While your code is in worst case doing cca. 360*8 (360 player rotation decrement x 8 blockers) loops until it finds the blocker (and it will end in infinite cycle in case you don't have any blocker in blockers) => so it can be written much more efficiently...

Still about ~3k of int compares should not lag modern phone, that's not much.

So you are very likely having bottleneck in some code which is not part of your question.

Anyway, to rewrite your current code you may try something like this (pseudo code):

// search for the Blocker which is "next in path"
// (but didn't move previously)
blockToMove = null;
blockToMoveSteps = 360;
for (block : blockers) {
    if (block == lastBlockerMoved) continue;
    int stepsToAlign = playerRotation - block.getRotation();
    // for ++ direction use: block.getRotation() - playerRotation
    // make stepsToAlign to be 0..359
    while (stepsToAlign < 0) stepsToAlign += 360;
    while (360 <= stepsToAlign) stepsToAlign -= 360;
    // compare with the currently found one
    if (blockToMoveSteps < stepsToAlign) continue;
    // new block to move found (needs less steps to align)
    blockToMoveSteps = stepsToAlign;
    blockToMove = block;
}
if (null != blockToMove) {
    // did found some block to move
    lastBlockerMoved = blockToMove;
    set gap/y/duration/addAction/...
}

This will iterate over each blocker only once - searching for the one, which needs least amount of player rotations (steps) to align with.

Those two while to convert value into 0..359 range are effective only when all source rotation values are near this range, otherwise rewrite it with modulus. If you will be profiling it, you may try modulus anyway, it will be probably faster in Java that way anyway.
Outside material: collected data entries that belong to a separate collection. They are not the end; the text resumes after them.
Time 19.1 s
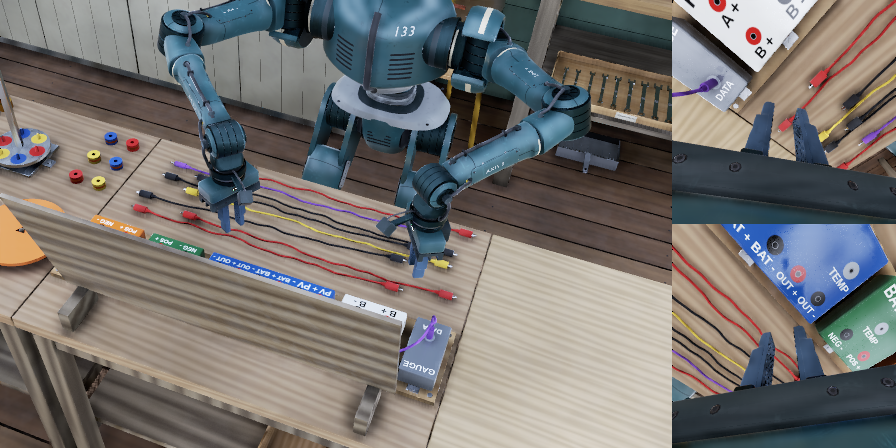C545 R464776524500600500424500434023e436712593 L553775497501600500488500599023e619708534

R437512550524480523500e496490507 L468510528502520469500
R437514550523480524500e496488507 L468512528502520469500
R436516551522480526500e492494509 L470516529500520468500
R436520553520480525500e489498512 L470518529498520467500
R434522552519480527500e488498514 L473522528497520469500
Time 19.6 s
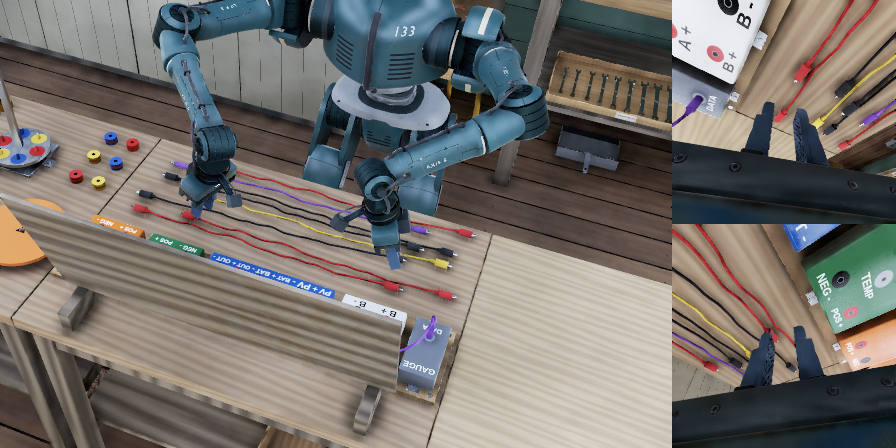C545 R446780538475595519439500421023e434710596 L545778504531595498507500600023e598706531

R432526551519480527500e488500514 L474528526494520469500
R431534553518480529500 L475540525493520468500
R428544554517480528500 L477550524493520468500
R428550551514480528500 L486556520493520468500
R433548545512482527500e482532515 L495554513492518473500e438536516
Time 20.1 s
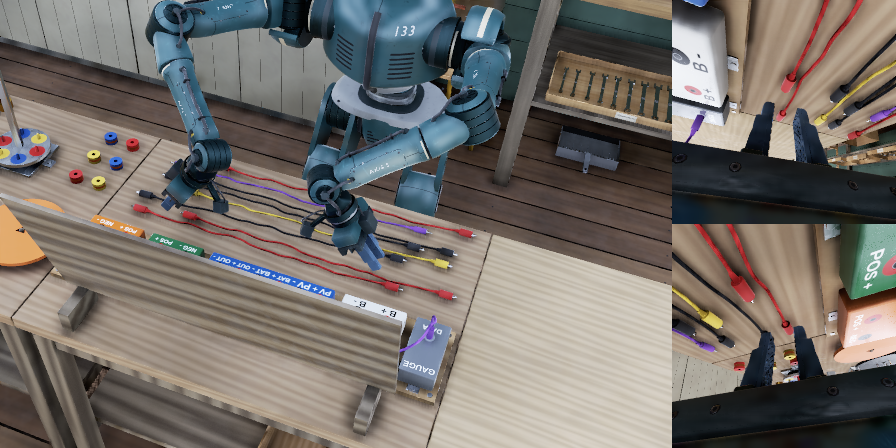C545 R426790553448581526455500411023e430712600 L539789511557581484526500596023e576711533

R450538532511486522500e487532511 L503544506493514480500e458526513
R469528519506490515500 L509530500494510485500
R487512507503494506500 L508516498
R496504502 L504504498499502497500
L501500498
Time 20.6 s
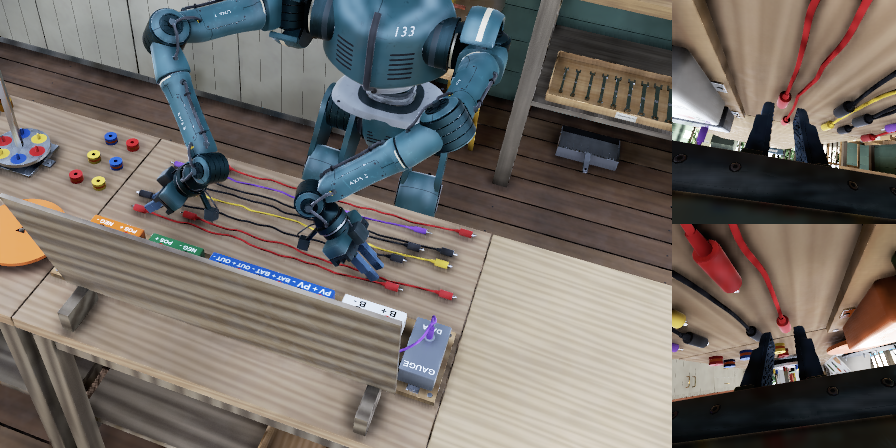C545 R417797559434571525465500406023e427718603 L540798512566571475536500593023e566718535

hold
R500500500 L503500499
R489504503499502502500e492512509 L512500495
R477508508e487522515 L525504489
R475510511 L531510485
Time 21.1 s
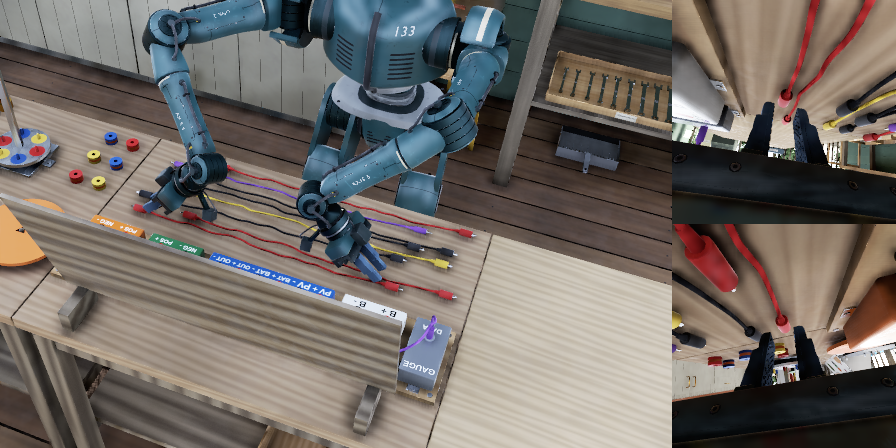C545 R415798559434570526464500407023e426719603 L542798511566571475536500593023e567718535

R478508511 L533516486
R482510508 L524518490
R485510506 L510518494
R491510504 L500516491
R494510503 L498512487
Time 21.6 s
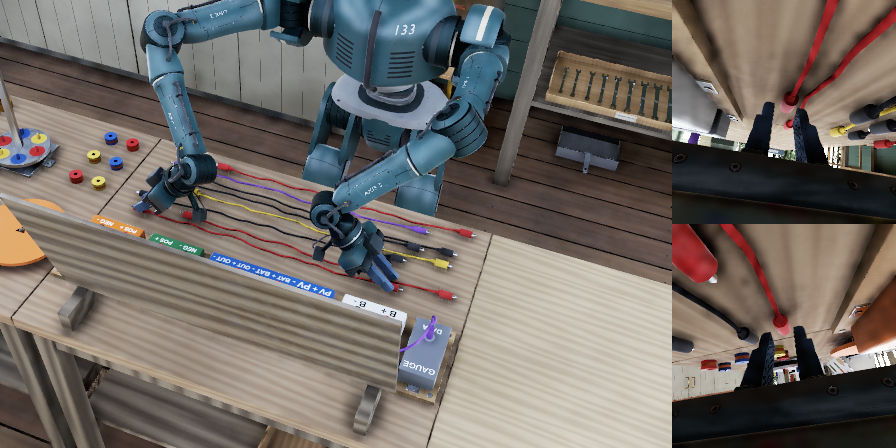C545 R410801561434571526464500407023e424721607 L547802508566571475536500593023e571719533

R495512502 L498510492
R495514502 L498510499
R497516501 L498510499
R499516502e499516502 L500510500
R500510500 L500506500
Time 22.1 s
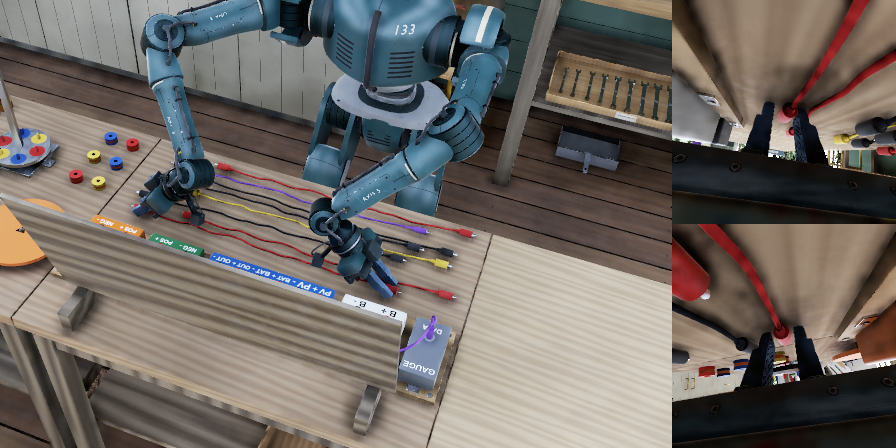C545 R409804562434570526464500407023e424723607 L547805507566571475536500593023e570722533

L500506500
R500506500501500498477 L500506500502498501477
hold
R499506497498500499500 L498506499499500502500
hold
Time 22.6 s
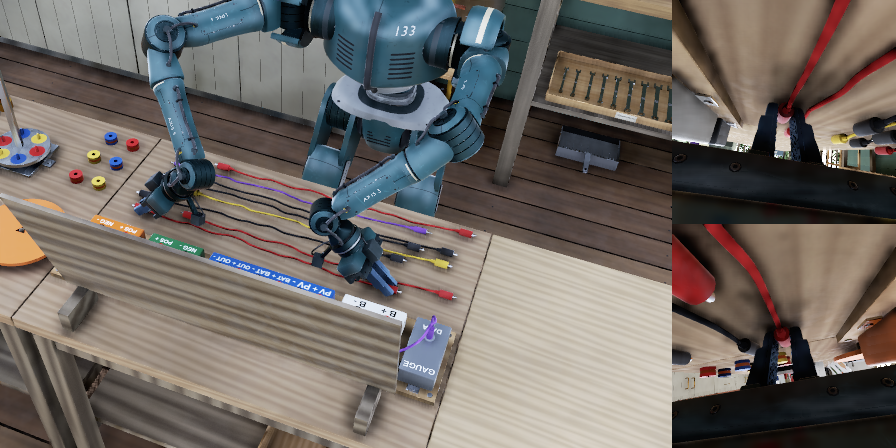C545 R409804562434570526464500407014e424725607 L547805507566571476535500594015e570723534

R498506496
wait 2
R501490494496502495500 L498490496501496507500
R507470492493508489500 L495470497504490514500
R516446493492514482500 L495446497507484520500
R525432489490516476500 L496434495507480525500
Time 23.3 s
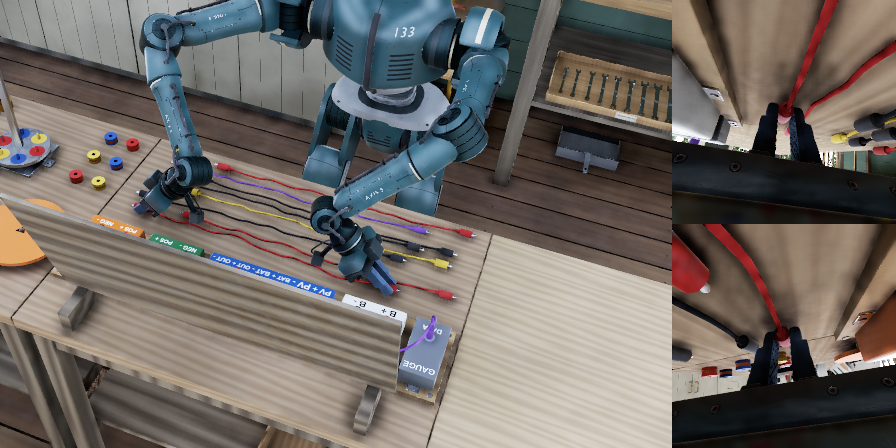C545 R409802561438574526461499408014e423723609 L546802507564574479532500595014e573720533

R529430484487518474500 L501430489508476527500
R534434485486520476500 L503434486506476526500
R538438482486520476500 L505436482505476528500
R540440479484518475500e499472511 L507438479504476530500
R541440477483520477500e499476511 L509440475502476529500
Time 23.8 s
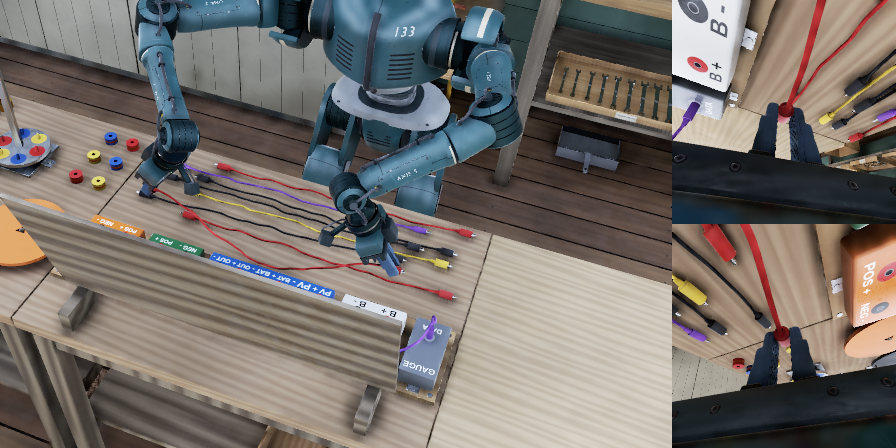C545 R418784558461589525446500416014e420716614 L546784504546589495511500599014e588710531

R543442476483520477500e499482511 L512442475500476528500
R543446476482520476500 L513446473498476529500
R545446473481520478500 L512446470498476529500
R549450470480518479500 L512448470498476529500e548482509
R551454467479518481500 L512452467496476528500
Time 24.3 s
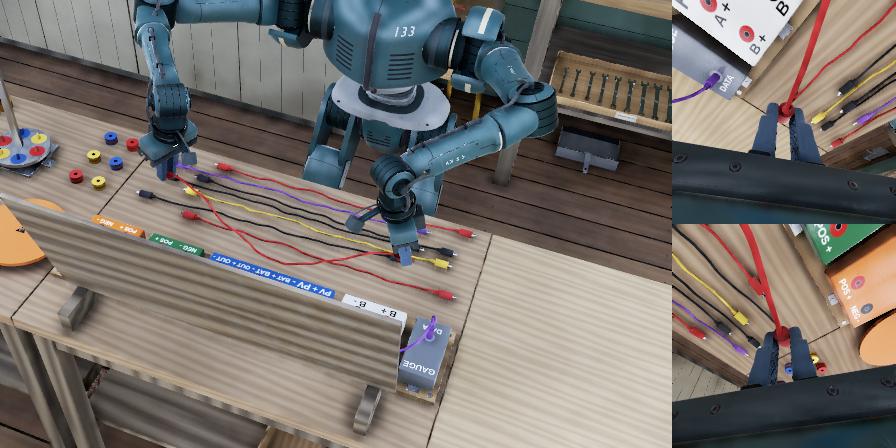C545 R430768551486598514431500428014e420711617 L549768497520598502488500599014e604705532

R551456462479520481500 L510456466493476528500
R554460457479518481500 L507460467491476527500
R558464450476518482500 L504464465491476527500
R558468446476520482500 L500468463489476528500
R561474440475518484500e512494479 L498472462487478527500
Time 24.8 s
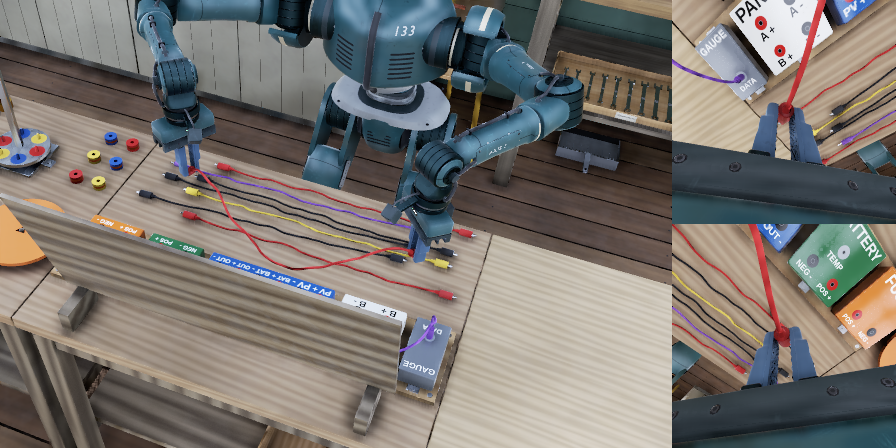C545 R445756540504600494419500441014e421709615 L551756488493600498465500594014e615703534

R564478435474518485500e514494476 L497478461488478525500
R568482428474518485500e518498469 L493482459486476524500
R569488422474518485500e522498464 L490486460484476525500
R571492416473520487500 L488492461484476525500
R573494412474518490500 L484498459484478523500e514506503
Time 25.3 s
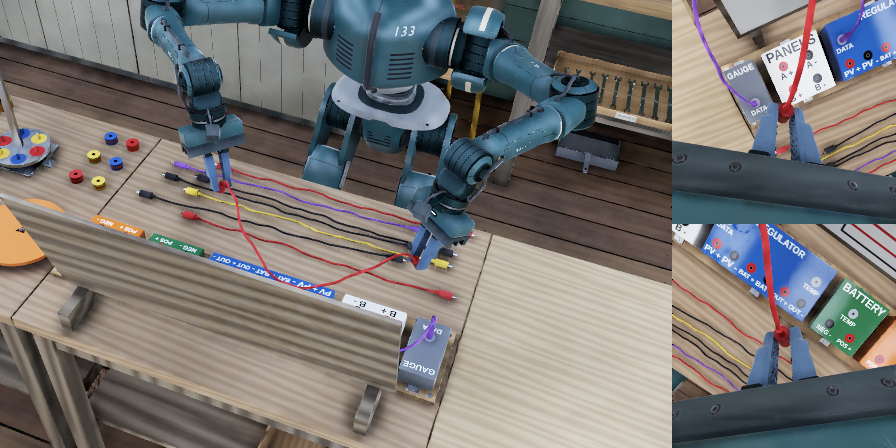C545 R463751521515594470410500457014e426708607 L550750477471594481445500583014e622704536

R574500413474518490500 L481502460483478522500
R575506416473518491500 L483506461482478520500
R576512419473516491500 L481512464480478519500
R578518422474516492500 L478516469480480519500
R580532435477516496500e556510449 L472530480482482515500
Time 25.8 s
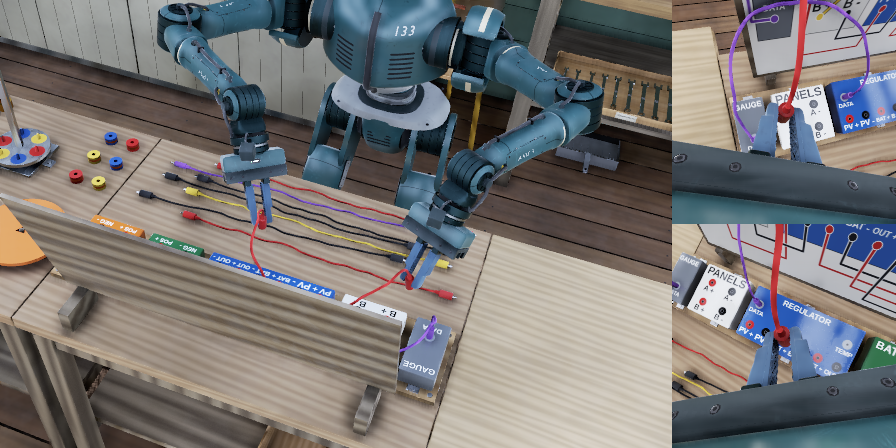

edit: my proposal has somewhat different logic, searching for another blocker, when the nearest one did move, while your original code (reading it now again) is probably moving the nearest one once, and then just finding it again and again, but not moving it.

If that's the case, then remove the test if (block == lastBlockerMoved) continue; from search loop, and add condition && blockToMove != lastBlockerMoved to the second part if.


One more thing, I forgot to mention one other idea. If you can sort the blockers by the position (rotation), then you can use the last position (last index to moved blocker) to check, whether that blocker is still current for next frame, if not, move to next. Removing the loop cycle completely and having just couple of basic ifs.